I think conda has some potential in this regard, and the Anaconda distribution even includes a graphical installer that allows you to install “apps” (like Spyder). But it still can be confusing for a user who doesn’t understand when they do and don’t need to install an app multiple times in different environments, or how to use an app that’s installed in one environment to work with another environment. Again the problem is how to unify all this into a coherent and painless experience for the user.

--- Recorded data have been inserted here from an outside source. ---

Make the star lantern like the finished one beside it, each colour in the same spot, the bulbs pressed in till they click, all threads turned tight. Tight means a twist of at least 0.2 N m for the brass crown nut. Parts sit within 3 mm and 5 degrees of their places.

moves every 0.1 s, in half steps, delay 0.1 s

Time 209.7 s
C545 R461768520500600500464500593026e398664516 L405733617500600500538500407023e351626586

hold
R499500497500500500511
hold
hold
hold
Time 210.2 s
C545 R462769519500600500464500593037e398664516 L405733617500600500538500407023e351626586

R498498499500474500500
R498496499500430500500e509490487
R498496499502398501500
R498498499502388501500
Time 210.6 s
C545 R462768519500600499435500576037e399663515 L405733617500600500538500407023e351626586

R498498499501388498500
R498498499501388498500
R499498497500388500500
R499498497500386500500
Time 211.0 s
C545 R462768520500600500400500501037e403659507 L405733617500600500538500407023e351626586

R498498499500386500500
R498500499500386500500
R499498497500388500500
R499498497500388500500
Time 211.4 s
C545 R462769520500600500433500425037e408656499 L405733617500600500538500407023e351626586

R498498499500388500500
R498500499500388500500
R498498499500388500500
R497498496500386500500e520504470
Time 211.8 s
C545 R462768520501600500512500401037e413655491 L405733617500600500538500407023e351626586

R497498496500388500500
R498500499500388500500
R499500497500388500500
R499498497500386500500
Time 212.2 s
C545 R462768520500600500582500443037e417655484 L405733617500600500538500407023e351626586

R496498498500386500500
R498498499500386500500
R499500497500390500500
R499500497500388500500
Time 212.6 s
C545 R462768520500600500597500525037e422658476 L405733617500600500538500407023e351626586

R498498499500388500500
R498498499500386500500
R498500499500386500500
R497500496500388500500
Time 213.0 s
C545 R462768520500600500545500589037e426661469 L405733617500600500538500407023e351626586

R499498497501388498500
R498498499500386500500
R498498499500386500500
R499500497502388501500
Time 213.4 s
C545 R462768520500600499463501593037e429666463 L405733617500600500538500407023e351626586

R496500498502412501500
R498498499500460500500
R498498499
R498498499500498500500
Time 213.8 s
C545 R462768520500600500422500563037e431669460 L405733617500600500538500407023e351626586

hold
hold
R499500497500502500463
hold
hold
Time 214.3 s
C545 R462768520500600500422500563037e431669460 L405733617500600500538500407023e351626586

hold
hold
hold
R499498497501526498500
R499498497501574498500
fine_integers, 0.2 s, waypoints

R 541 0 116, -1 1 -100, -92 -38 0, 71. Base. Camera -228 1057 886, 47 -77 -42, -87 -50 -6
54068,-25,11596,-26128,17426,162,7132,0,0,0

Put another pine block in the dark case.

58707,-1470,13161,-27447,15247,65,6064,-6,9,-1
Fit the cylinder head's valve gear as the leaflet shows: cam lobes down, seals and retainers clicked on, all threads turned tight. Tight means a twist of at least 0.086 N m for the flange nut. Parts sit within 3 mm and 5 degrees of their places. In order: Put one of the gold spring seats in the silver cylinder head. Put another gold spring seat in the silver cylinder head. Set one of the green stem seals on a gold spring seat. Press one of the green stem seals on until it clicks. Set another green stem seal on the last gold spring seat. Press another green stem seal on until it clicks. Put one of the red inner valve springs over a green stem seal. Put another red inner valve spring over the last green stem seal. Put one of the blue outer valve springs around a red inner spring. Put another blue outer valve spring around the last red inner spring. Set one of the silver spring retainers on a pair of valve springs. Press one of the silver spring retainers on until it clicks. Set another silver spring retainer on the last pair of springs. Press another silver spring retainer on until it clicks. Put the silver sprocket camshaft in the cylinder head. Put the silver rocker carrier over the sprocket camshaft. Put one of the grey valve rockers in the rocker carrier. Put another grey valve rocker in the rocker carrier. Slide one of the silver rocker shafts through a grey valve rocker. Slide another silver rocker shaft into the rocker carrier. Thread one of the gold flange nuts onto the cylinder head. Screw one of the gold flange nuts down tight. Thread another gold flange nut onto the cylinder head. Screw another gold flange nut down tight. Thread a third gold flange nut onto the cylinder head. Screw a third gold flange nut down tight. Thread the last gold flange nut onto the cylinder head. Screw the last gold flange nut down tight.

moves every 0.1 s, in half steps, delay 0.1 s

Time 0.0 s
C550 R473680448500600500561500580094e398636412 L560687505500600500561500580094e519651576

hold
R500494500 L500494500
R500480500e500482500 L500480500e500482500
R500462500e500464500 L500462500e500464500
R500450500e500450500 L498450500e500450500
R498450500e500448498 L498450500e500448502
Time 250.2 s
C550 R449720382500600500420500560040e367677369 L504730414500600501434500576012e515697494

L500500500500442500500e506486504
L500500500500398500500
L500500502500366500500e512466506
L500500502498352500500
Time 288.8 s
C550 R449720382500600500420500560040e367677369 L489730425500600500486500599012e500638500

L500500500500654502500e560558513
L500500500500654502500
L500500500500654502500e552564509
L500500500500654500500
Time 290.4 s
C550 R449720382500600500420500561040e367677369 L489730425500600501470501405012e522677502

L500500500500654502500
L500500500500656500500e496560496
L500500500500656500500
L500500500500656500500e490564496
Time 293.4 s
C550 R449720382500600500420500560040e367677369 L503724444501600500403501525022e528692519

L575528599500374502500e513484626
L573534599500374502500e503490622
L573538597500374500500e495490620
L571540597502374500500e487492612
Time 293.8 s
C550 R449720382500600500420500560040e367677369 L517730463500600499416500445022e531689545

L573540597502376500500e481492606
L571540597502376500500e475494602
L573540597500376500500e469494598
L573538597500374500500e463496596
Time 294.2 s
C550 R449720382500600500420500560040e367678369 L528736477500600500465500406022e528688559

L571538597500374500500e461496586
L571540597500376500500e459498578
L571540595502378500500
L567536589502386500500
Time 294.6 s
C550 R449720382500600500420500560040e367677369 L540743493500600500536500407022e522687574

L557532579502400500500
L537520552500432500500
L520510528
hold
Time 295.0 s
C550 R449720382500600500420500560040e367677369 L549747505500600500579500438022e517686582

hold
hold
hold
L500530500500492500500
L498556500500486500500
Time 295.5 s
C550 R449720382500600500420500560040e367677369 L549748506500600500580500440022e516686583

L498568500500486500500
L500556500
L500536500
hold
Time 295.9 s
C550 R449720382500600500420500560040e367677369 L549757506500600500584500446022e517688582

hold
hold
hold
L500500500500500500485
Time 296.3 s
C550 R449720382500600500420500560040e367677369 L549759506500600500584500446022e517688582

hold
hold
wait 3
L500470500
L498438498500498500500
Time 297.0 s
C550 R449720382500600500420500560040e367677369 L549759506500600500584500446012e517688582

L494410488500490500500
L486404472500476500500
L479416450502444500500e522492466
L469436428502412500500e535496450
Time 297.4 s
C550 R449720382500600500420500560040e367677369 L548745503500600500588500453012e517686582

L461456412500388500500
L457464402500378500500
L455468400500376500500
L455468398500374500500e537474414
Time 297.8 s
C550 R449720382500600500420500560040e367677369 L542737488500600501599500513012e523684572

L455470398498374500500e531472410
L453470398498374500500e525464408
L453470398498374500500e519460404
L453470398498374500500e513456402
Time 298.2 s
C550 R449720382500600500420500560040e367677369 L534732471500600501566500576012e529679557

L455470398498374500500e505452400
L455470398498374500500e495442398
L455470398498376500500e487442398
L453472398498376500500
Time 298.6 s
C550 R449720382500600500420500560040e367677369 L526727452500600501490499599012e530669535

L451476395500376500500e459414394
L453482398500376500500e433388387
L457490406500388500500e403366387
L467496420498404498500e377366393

I’m not sure who the “we” is in this case – Py2exe, Py2app, PyInstaller (and freeze before that) have been around for a long time. But if “we” is the PyPA community, than absolutely, because application distribution and “packaging” are not the same thing :slight_smile:

However, the term “application” is pretty tricky – for desktop GUI apps (and maybe desktop command line apps) fully wrapped up stand alone apps are a good way to go – but for, say, web applications, not so much. The PyPa-style packaging works fine for those (though most don’t need to go on PyPi!)

Perhaps the issue with that is that there isn’t that much desktop development going on these days.

1 Like

“We” is the community in general, and I’m trying to reflect the perception of users (rather than those of us within the PyPA), because that’s how it gets reflected to me.

I get asked frequently about this stuff, and all the packing apps are great and usually the response, but they aren’t known in the same way that pip and PyPI are known. So people rarely discover them on their own and instead try to force their way into PyPI.

In general, I’m not ever referring to “the PyPA community” in these discussions, because we know exactly who’s in that community of project maintainers, and they’re not the target audience for the work we’re doing :wink:

I agree with this, and I’d go further and say that because those types of tool aren’t well known and easily discoverable, they feel “niche”, and have (in my experience) rough edges that reflect the fact that people using them need to have a certain level of expertise to even find them. That’s a vicious circle, and it would be extremely beneficial (for the user community as a whole) if we could somehow break it.

Covering “building a simple command line utility as a standalone application” in the packaging user guide would be a great start. And no, I don’t mean “make your application a distribution package and give it an entry point” :wink:

1 Like

Fair enough – it’s been a LONG time since I was new to all this :slight_smile:

I think a big part of the problem is that not very many people are developing stand alone applications these days – it’s jsut not on folks’ radar.

Looking now, the page on Applications in the PyPA docs is incomplete – that’s not helping :frowning:

https://packaging.python.org/en/latest/discussions/deploying-python-applications/?highlight=Application

And there is no entry in the Glossary for “Application”.

I suppose I should go spend time contributing to those docs instead of kibitzing on discourse …

I disagree. People write CLI tools all the time - they just bundle them via entry points, which is good enough to stop them wanting something better.

2 Likes

Sorry – I meant stand-alone desktop (GUI) apps.

Even for command line apps, if they are intended for an audience that doesn’t know or care that they are written in Python, then the pip install with entry points is less than ideal.

Want to use my app?

  • First, install Python (make sure it’s one of these versions …)
  • Second, decide if you are going to be using Python for other things, if so, then it’s probably best to set up a virtual environment – then you’ll need to activate that environment to run this app.
  • pip install it

Now you’re good to go!

Not a great story.

Conda and conda constructor are a slightly better story – particularly with conda execute (though it doesn’t appear to be getting any maintenance :slight_smile: ) – but not much better.

1 Like

For Python CLIs, pipx essentially replaces these two steps, and you never have to worry about venvs for this use case.